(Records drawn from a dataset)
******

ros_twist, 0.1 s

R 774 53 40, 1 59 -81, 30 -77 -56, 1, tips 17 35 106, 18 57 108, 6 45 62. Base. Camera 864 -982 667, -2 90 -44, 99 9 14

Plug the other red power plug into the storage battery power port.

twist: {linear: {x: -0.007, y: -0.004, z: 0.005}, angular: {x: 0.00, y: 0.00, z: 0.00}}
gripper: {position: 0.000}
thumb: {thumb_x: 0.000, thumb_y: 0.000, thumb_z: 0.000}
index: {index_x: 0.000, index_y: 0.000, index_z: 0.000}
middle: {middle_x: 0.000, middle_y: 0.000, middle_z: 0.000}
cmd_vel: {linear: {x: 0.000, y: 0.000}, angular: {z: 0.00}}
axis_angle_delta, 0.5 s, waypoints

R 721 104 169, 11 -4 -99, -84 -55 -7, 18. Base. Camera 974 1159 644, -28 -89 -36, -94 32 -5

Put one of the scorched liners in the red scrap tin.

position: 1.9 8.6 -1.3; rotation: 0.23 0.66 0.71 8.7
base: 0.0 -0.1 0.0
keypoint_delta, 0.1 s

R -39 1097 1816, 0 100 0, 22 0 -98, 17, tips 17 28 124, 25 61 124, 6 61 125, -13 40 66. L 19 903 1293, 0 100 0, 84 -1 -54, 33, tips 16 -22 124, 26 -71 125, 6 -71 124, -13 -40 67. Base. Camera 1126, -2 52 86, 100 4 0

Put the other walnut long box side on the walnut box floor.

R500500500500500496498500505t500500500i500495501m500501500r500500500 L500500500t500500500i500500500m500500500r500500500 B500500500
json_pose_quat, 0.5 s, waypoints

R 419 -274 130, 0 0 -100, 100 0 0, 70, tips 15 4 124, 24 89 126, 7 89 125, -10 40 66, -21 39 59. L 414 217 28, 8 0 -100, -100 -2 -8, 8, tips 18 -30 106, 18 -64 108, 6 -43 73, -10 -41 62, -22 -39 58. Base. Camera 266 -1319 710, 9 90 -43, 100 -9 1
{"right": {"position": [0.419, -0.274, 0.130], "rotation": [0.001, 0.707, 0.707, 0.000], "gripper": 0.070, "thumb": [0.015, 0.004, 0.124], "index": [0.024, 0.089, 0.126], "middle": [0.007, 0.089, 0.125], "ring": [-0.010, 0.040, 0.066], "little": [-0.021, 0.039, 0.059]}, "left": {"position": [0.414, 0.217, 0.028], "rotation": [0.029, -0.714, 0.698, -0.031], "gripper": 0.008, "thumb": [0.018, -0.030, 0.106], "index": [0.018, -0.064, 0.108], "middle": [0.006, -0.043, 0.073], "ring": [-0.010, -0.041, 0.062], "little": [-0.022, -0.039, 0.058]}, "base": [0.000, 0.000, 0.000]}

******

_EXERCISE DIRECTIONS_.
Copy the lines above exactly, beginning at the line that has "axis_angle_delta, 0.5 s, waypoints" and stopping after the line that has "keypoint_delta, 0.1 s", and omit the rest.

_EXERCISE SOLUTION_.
axis_angle_delta, 0.5 s, waypoints

R 721 104 169, 11 -4 -99, -84 -55 -7, 18. Base. Camera 974 1159 644, -28 -89 -36, -94 32 -5

Put one of the scorched liners in the red scrap tin.

position: 1.9 8.6 -1.3; rotation: 0.23 0.66 0.71 8.7
base: 0.0 -0.1 0.0
keypoint_delta, 0.1 s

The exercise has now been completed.